Blueberry juice restores some cognitive function even in the continued presence of plaques. Low carb diets also tend to slow the progression.
Interesting Home Page!
A setback is an opportunity to begin again more intelligently.Henry Ford
I think scientists are beginning to conclude that it is not the amyloid plaques that are causing the dementia but may be a symptom of the deterioration in cognitive function. There are also many cases of autopsied elderly deceased with no diminution of cognitive faculties but plenty of amyloid plaque present in their brain.
“I hope that they find this out really soon!”
In the meantime, your best bet is to enjoy your morning coffee and chase it with a shot of fish oil—preferably molecularly distilled to avoid mercury.
All kinds of benefits to both coffee and fish oil. I’m not sure if you could actually get a doc to prescribe you the BP meds, though.
Do an internet search. There’s a lot of information out there about this.
There seems to be a correlation between heavy beer drinking and alzheimers, whereas heavy wine drinking is not correlated. My late husband who died from Alzheimers in 2005 was a heavy beer drinker for about 25 years before stopping in 1990.

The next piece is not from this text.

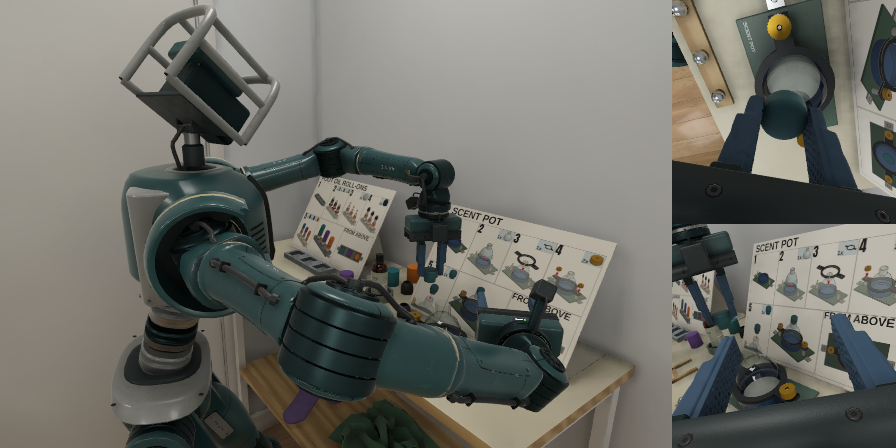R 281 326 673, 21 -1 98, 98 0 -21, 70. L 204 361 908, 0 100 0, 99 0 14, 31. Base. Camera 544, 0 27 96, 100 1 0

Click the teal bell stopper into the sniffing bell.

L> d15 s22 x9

“Low carb diets also tend to slow the progression.”
Do you know of a study I can look at? Thanks!
Reminds me in a way of newer research in MS. They are finding that there is unseen (unseen on MRI) damage in gray matter and white matter. Maybe the reason that lesion load does not correlate with disability.

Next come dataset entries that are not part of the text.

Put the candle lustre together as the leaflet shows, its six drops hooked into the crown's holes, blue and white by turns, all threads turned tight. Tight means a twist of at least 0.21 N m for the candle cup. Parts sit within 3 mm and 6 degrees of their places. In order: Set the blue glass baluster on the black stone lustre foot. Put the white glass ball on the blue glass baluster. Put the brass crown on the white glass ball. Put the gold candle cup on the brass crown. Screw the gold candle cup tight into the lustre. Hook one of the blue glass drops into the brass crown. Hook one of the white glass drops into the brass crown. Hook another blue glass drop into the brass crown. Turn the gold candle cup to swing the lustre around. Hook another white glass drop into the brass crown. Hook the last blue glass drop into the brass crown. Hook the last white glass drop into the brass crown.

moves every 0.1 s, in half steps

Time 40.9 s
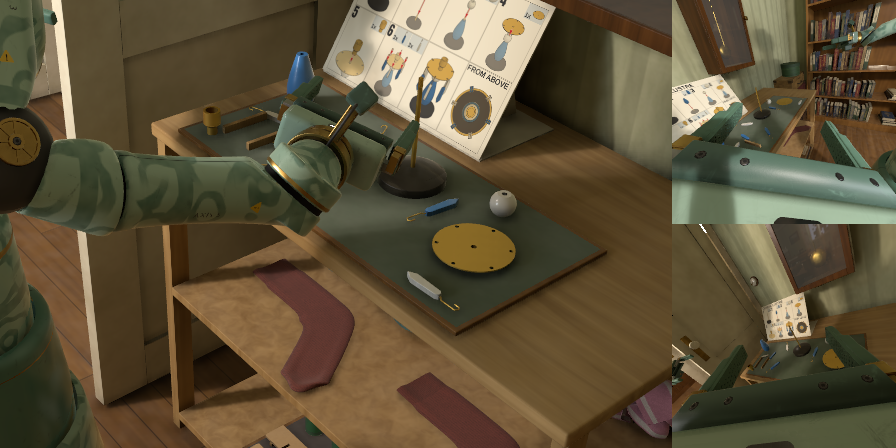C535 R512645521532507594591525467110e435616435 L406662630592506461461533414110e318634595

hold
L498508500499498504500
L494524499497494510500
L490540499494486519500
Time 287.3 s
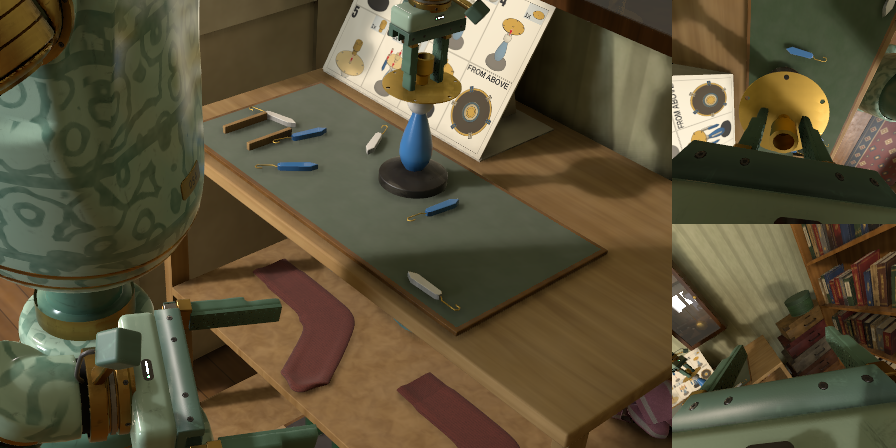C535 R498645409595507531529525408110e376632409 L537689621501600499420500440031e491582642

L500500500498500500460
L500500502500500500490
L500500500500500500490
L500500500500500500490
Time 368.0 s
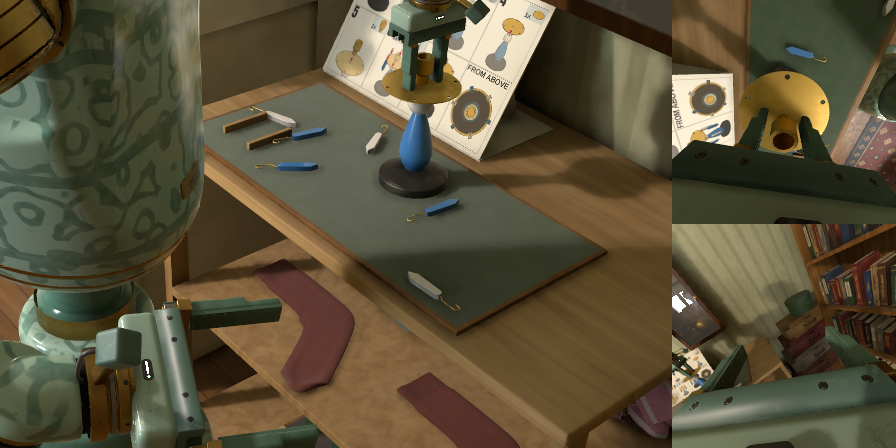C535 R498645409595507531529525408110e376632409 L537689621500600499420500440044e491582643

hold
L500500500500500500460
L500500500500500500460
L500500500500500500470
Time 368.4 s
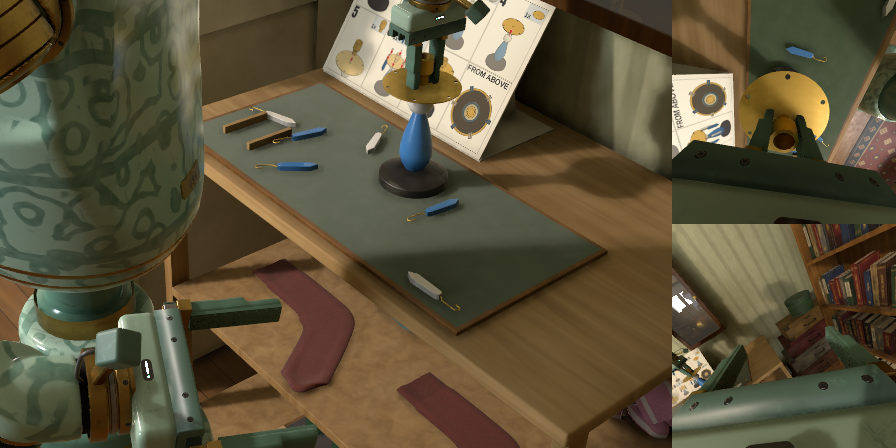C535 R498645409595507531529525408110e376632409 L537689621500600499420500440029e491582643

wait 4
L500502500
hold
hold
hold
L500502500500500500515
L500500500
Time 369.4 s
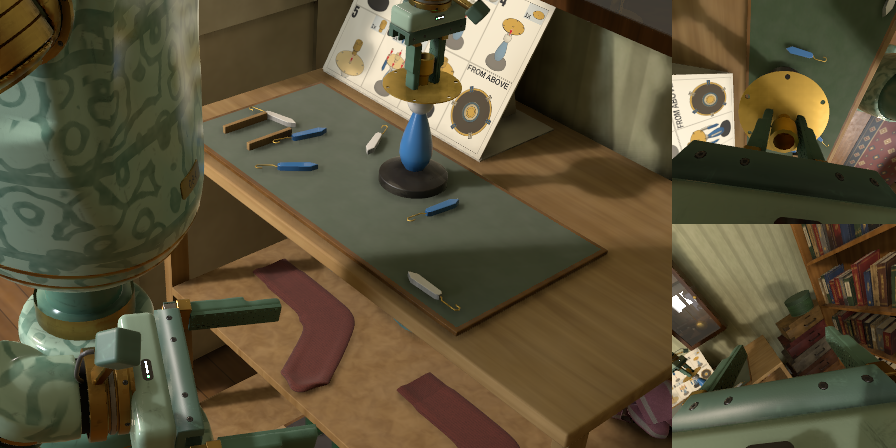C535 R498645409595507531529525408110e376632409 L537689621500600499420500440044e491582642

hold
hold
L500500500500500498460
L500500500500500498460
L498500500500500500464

Another “almost” miracle cure?
I’ll just keep licking frogs till I find the good chemicals.
From this article it almost appears as the the “plaques” are protective.
Great Henry Ford quote. I agree with your insights about plaque. The other issue that gets overshadowed is that a large percentage of patients with cognitive dysfunction have vascular dementia. If you want to maintain your brain, make sure you treat hypertension and do what you can to maintain overall cardiovascular health.
IIRC, I saw that somewhere too.
Low carb diets also tend to slow the progression.
That fits with some articles that I read recently.
Autism Cures? (Thomas Sowell) Alia has some interesting insights and observations about "late talkers" in comment# 65. Other comments from Alia pepper the thread about her miserable experiences with the nanny state in CA because her son had a language delay.
FReepmail me if you want on or off my health and science ping list.
Thank you, neverdem. Not to SPAM this thread with what I’ve posted on the thread you reference; but yes, I do have first-hand experience with late talkers (delayed language) and with the excesses of the Nanny State, so I hope others will feel inclined to read what I’ve posted on that thread; and I’m glad to discuss it here on this thread.
Good advice on vascular dementia and hypertension.